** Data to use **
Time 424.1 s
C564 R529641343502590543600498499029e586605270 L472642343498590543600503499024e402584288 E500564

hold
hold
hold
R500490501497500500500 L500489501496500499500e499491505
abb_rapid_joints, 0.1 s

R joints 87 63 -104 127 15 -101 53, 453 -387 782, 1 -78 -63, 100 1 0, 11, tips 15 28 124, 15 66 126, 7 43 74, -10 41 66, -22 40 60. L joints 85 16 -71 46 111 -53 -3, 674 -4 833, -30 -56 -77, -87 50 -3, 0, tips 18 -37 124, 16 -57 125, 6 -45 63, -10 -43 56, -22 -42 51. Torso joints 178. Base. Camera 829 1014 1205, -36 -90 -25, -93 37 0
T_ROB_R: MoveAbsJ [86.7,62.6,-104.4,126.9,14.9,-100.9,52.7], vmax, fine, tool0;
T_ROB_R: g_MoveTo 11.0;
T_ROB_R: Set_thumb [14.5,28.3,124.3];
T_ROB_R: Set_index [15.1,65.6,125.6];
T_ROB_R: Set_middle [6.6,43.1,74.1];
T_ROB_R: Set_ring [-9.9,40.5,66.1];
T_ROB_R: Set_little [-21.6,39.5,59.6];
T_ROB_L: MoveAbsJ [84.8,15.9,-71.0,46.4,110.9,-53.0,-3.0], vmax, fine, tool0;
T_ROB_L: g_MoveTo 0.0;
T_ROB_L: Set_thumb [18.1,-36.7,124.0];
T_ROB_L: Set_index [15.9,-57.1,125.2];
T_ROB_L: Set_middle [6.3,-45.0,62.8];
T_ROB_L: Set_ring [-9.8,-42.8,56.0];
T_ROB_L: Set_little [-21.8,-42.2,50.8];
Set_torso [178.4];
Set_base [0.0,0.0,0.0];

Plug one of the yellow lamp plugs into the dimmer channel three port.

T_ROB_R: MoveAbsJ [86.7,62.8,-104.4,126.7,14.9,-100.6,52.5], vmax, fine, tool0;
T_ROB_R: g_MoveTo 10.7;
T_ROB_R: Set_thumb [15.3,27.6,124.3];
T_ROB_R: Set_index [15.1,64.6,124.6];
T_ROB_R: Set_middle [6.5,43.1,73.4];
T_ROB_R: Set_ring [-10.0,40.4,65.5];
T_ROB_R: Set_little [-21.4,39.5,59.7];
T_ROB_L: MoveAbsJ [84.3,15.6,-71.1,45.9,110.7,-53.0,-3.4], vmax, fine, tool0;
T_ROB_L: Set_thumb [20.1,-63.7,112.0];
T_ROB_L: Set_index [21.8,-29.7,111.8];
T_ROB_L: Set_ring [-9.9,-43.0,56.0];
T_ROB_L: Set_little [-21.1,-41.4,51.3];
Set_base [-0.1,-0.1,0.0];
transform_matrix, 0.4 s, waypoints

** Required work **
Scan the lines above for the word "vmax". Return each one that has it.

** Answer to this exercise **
T_ROB_R: MoveAbsJ [86.7,62.6,-104.4,126.9,14.9,-100.9,52.7], vmax, fine, tool0;
T_ROB_L: MoveAbsJ [84.8,15.9,-71.0,46.4,110.9,-53.0,-3.0], vmax, fine, tool0;
T_ROB_R: MoveAbsJ [86.7,62.8,-104.4,126.7,14.9,-100.6,52.5], vmax, fine, tool0;
T_ROB_L: MoveAbsJ [84.3,15.6,-71.1,45.9,110.7,-53.0,-3.4], vmax, fine, tool0;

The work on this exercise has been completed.